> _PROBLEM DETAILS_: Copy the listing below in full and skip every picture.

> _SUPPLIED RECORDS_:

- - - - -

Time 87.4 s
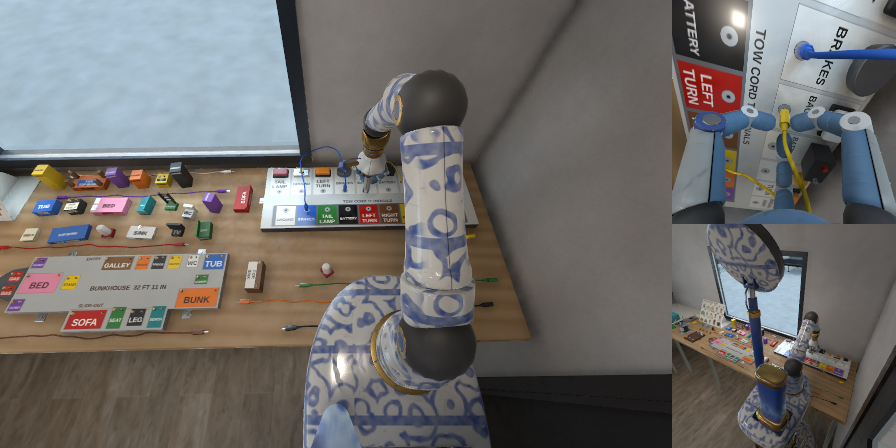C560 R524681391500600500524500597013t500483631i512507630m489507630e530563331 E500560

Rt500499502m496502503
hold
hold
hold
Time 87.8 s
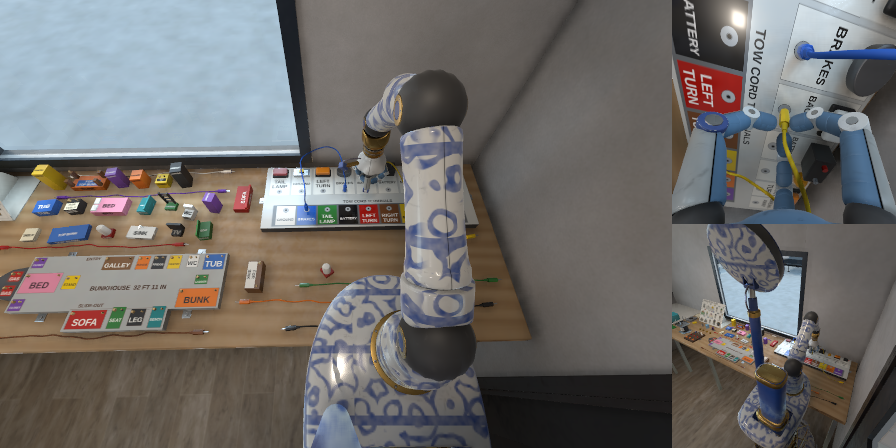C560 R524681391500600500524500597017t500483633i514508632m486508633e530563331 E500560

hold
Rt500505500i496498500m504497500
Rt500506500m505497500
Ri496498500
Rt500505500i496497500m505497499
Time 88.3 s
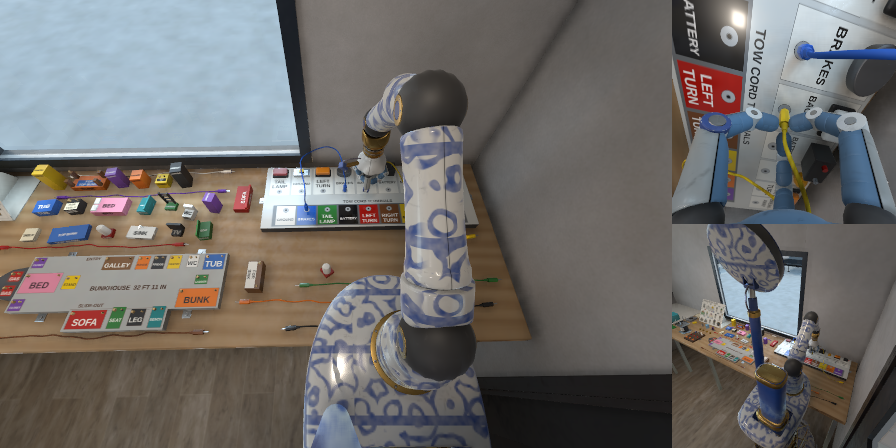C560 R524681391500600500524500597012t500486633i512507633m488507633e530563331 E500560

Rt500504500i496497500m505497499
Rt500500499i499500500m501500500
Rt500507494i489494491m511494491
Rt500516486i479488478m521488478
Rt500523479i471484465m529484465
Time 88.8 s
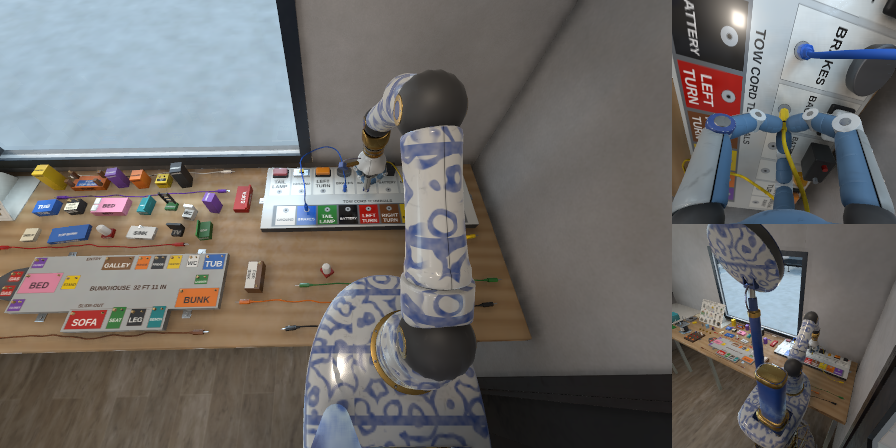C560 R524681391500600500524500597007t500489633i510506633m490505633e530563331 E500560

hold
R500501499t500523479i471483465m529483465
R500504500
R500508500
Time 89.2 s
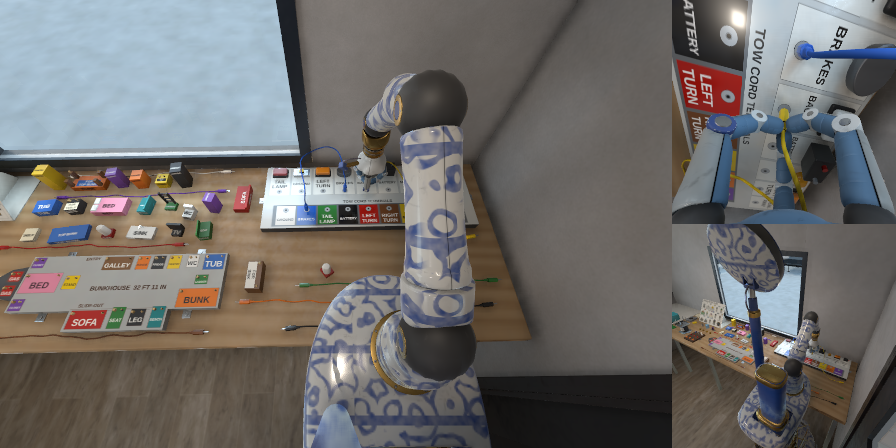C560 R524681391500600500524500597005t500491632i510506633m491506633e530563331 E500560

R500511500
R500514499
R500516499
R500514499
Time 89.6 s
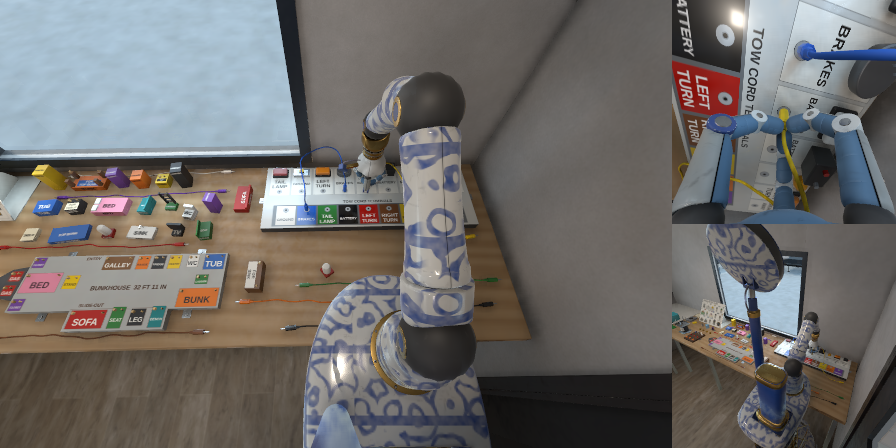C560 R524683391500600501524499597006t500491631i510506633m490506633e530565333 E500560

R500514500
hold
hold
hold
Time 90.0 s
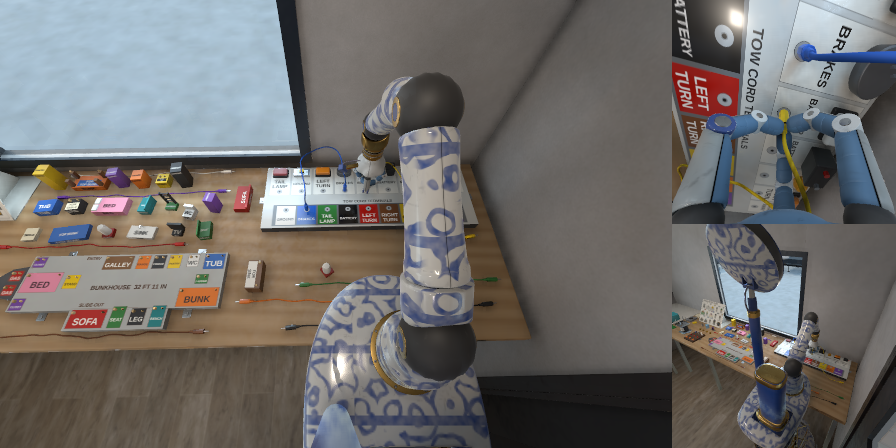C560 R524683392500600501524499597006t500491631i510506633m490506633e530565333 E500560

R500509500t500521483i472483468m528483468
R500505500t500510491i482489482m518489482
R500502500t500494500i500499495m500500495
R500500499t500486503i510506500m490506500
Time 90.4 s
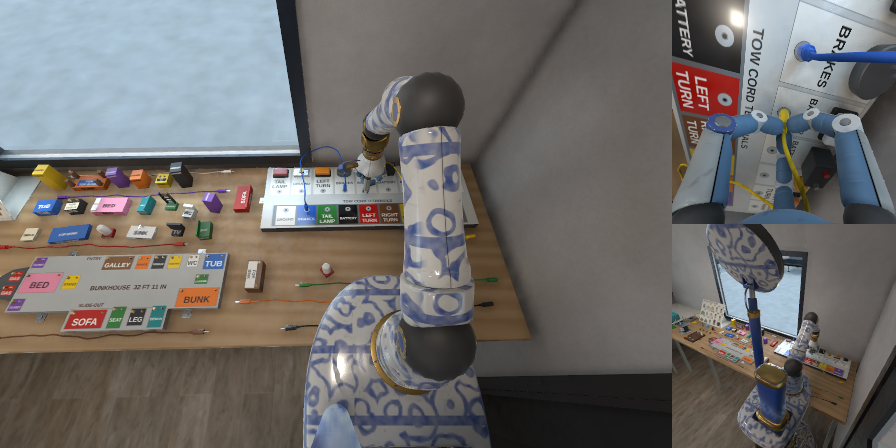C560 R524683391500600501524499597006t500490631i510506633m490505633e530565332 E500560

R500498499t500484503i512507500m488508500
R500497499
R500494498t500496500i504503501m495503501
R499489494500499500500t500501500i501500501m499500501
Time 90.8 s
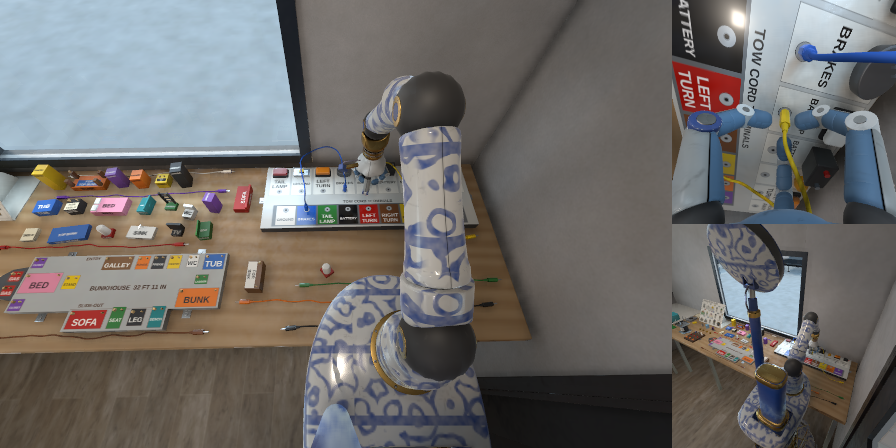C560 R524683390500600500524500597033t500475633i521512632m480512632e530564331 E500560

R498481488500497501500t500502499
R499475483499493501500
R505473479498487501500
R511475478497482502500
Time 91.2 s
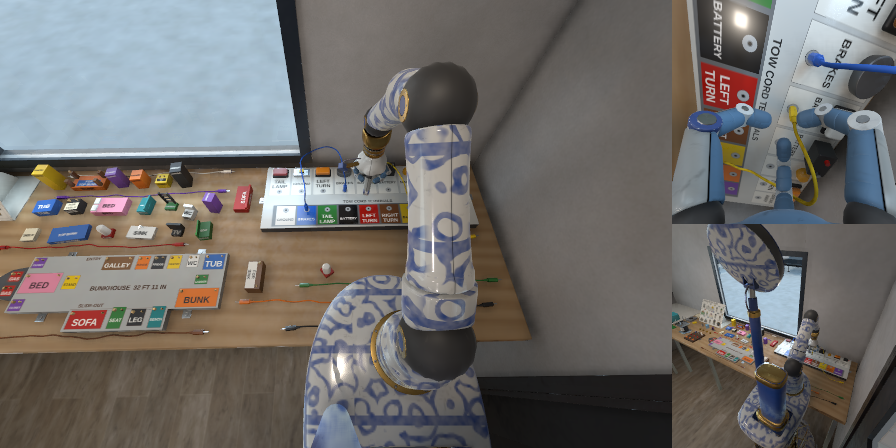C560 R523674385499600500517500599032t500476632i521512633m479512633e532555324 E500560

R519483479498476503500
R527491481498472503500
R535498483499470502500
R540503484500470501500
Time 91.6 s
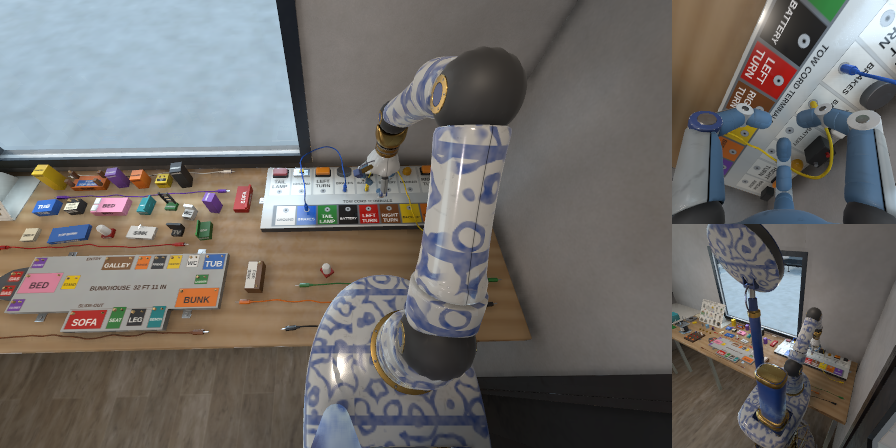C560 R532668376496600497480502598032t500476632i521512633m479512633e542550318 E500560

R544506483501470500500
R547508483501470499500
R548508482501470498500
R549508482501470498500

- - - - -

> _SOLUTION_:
Time 87.4 s
C560 R524681391500600500524500597013t500483631i512507630m489507630e530563331 E500560

Rt500499502m496502503
hold
hold
hold
Time 87.8 s
C560 R524681391500600500524500597017t500483633i514508632m486508633e530563331 E500560

hold
Rt500505500i496498500m504497500
Rt500506500m505497500
Ri496498500
Rt500505500i496497500m505497499
Time 88.3 s
C560 R524681391500600500524500597012t500486633i512507633m488507633e530563331 E500560

Rt500504500i496497500m505497499
Rt500500499i499500500m501500500
Rt500507494i489494491m511494491
Rt500516486i479488478m521488478
Rt500523479i471484465m529484465
Time 88.8 s
C560 R524681391500600500524500597007t500489633i510506633m490505633e530563331 E500560

hold
R500501499t500523479i471483465m529483465
R500504500
R500508500
Time 89.2 s
C560 R524681391500600500524500597005t500491632i510506633m491506633e530563331 E500560

R500511500
R500514499
R500516499
R500514499
Time 89.6 s
C560 R524683391500600501524499597006t500491631i510506633m490506633e530565333 E500560

R500514500
hold
hold
hold
Time 90.0 s
C560 R524683392500600501524499597006t500491631i510506633m490506633e530565333 E500560

R500509500t500521483i472483468m528483468
R500505500t500510491i482489482m518489482
R500502500t500494500i500499495m500500495
R500500499t500486503i510506500m490506500
Time 90.4 s
C560 R524683391500600501524499597006t500490631i510506633m490505633e530565332 E500560

R500498499t500484503i512507500m488508500
R500497499
R500494498t500496500i504503501m495503501
R499489494500499500500t500501500i501500501m499500501
Time 90.8 s
C560 R524683390500600500524500597033t500475633i521512632m480512632e530564331 E500560

R498481488500497501500t500502499
R499475483499493501500
R505473479498487501500
R511475478497482502500
Time 91.2 s
C560 R523674385499600500517500599032t500476632i521512633m479512633e532555324 E500560

R519483479498476503500
R527491481498472503500
R535498483499470502500
R540503484500470501500
Time 91.6 s
C560 R532668376496600497480502598032t500476632i521512633m479512633e542550318 E500560

R544506483501470500500
R547508483501470499500
R548508482501470498500
R549508482501470498500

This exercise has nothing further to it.